Le Pendu d'Argol by Grall André

Le Pendu d'Argol by Grall André

Auteur:Grall André [André, Grall]
La langue: fra
Format: epub


XII

Quand Sofiane entra dans L’annexe, le petit bistrot en face de la rédaction, les bouches se turent. Elle était vêtue d’un corsage moulant et d’une jupe de cuir noir, courte et serrée. Nue, la sensation qu’elle causa aurait été moindre. Sans les voir, on n’ignorait rien de ses seins et de ses fesses, rien de leur volume, rien de leur galbe. De ce délicieux et involontaire effort d’imagination naissait une sorte de saisissement. Mais la fille avait au fond du regard un lointain mépris, presque de la morgue, et le chemin qui séparait les mains des secrets répandus de sa chair parut à tous, Paul y compris, irrémédiablement infranchissable.

Puisque le garçon occupait la banquette, Sofiane s’assit en face de lui, sur une chaise. Elle tournait ainsi le dos au comptoir. Dans le cas inverse, il n’aurait pas été vain pour les consommateurs d’espérer apercevoir son entrejambe. Cette disposition malheureuse valut à Paul quelques regards dépités de la part de deux habitués avec lesquels il lui arrivait de boire des coups. Néanmoins, ces derniers pouvaient apercevoir le reflet de la jeune fille dans la glace suspendue derrière Paul et ne s’en privèrent pas. Légèrement incliné, le miroir renvoyait du décolleté de Sofiane une vision bien plus intéressante que la piste de 421.

Ils se saluèrent gauchement, puis Paul lui demanda ce qu’elle voulait faire.

« C’est Laval qui t’a demandé de me sortir ?

— Il m’a dit que tu t’emmerdais.

— Et tu l’as cru ? C’est le prix à payer pour la bagnole, c’est ça ? »

D’un coup, Paul la trouva trop déshabillée. Trop agressive. Et puis, de toute manière, elle était bien trop belle, bien trop riche pour lui. Il allait sans doute sortir avec elle, tout à l’heure, et le jeune homme savait qu’il se sentirait emprunté toute la soirée. On ne s’improvise pas compagnon des stars. Il imagina Sofiane invitée à déjeuner à la ferme, débarquant dans cette tenue, et la tête que ferait sa mère. « M’man, je te présente la fille du type dont je t’ai parlé, mais si, tu sais bien, celui qui m’a offert la voiture. »

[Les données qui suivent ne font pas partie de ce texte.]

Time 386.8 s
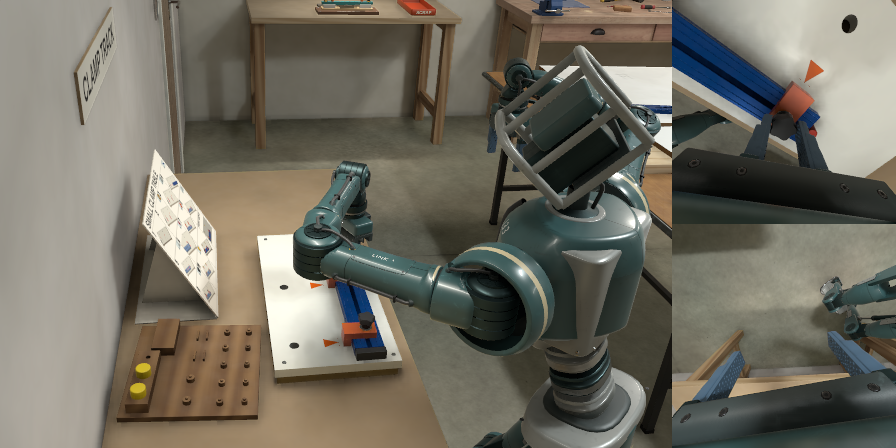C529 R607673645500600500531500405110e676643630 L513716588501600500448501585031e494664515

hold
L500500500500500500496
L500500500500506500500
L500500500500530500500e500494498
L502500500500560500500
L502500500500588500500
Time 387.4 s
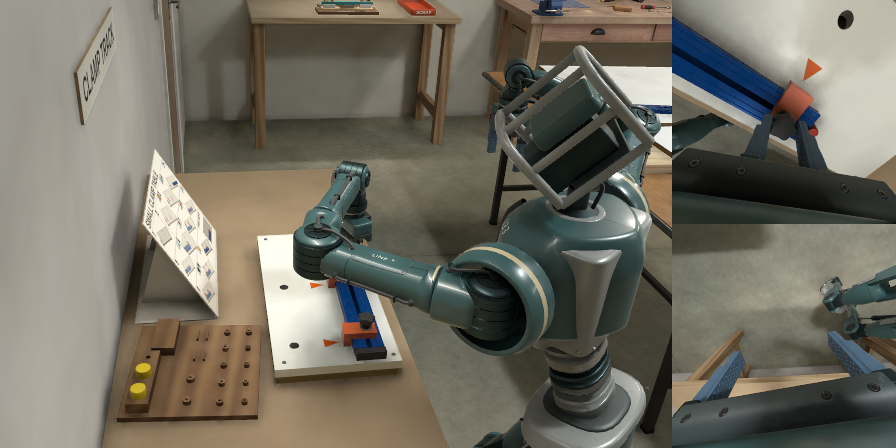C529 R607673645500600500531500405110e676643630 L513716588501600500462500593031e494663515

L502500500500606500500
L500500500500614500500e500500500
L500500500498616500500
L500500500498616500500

À cette évocation, Paul se mit à rire.

« Évidemment, tu l’as pas cru, en conclut Sofiane.

— Hein ? Non, non, je l’ai pas cru. Et pour la voiture, si tu veux savoir, j’ai signé une reconnaissance de dettes. »

Elle hocha la tête.

« T’as bien fait. Avec Laval, faut que tout soit clair… T’as un programme pour la soirée ? »

Paul proposa d’aller manger une pizza. Elle fit une moue mais le suivit quand même.

Sur la place du marché, la jeune fille tomba en arrêt devant la carte du Duc de Bretagne, le plus grand restaurant de Quimperlé.

« J’ai envie de fruits de mer », dit-elle.

Sans se retourner vers Paul, elle entra dans le restaurant. Nappes blanches et lustres monumentaux, serviettes en tissu, assiettes de chez Henriot, serveurs et sommeliers tirés à quatre épingles, le Duc de Bretagne était le genre de restaurant où le cendrier est remplacé à chaque mégot. Autant dire que Paul n’y avait jamais mis les pieds.